The diversion could kill or chase off as much as 30% of the existing bottlenose dolphins in the basin. But the state says it will expand a monitoring system aimed at measuring the effects of the diversion on dolphins and other wildlife, and will try to minimize the effects of low salinity on dolphins where possible.
That includes money to reduce other threats to dolphins: fishing gear, illegal feeding, noise issues and human predators.
The state also says it will increase the size and funding through 2046 for a new statewide stranding network aimed at responding whenever a dolphin beaches or is otherwise identified as ill in the basin. And the state says it will create a new contingency fund to address “unusual mortality event” declarations in the basin, which occur when strandings and die-offs occur.
Help for nearby residents
Other mitigation efforts include money to help residents in six nearby communities with possible increased water levels. When operating, water heights will be about a foot greater at the diversion’s outfall, and drop off with distance. While the diversion is likely to raise water levels in its first 50 years, sea level rise and subsidence in those communities will outstrip its effects beyond that time.
The state has identified about 530 properties, in Myrtle Grove, Woodpark, Suzie Bayou, Hermitage and Grand Bayou below the diversion site, that are not protected by levees. Only about a quarter of those properties were subject to homestead exemption, so many are likely vacation camps.
But some, like the Grand Bayou community of Native Americans, include low-income and minority populations.
Construction of the diversion could also adversely affect the minority and low-income residents of Ironton, the environmental statement warns. And tidal flooding could increase in the Lafitte area, which has varying levels of low, nonfederal flood protection, the report warned.

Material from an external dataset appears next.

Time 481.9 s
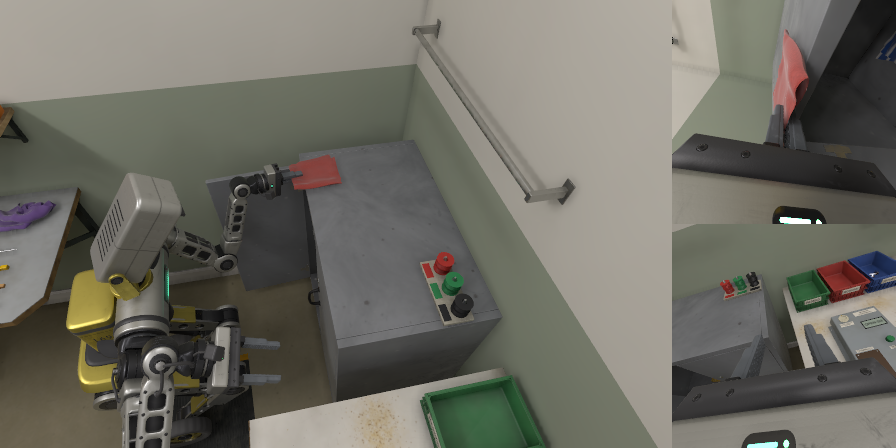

To mitigate the diversion’s effects, the state is looking at raising some roads and other community infrastructure. It also will consider paying to raise buildings, improve access and assist in septic tank problems for affected homes.

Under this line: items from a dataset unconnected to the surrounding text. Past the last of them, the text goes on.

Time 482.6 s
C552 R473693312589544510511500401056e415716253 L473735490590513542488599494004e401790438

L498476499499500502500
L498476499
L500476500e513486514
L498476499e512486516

In some cases, it will ask for the establishment of voluntary easements for the water effects for properties outside levee protection, and will be open to requests by property owners for buyouts.
But just as the water flow from the diversion to the south causes problems, the creation of wetlands in the Barataria Basin is likely to reduce storm surge by as much as one foot in communities outside levees to the north.

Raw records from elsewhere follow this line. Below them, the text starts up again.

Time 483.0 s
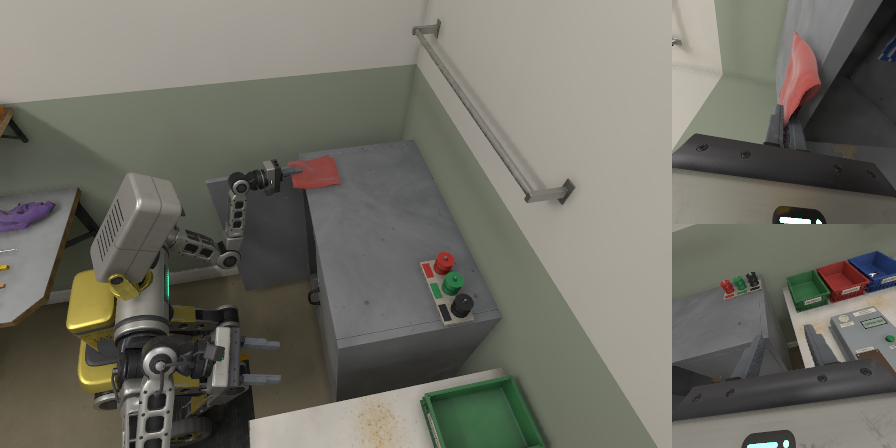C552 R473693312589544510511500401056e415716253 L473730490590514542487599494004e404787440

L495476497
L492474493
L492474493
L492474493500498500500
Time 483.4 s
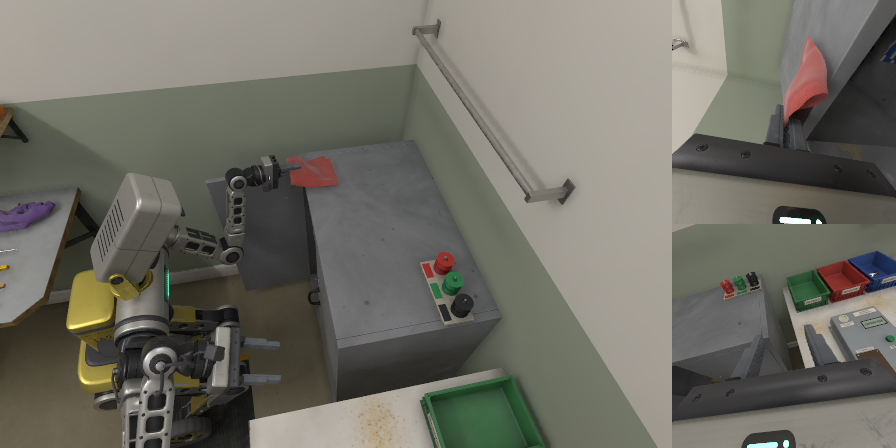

The diversion of sediment and water into Barataria Bay will also likely cause moderate, permanent adverse effects on wetlands in the existing birdfoot delta, resulting in a reduction of between 2,000 and 3,000 acres of wetlands by 2070, compared to the no-action alternative to the project. That wetland reduction would especially affect the Delta National Wildlife Refuge and the state’s Pass-a-Loutre Wildlife Management Area. The report does not discuss how that loss would be affected in the future by the Corps practice of moving sediment dredged to deepen the lower river to 50 feet, and expected future maintenance dredging, into those two areas.
State officials also said the public should not view the diversion as just a stand-alone project. Major projects building new wetlands using sediment dredged from the river and pumped inland are already underway in the Spanish Pass area just south of the diversion location, and a new project will begin construction later this year on expanding wetlands built with an earlier pipeline project just north of the diversion.
The coastal authority’s executive director, Bren Haase, said there likely also will be opportunities to use sediment captured by the Corps during maintenance dredging of the river channel to build wetlands near the diversion’s outfall. As wetlands in the outfall area expand, dredges will be used to keep channels open to allow new sediment and water to move farther out into open water areas.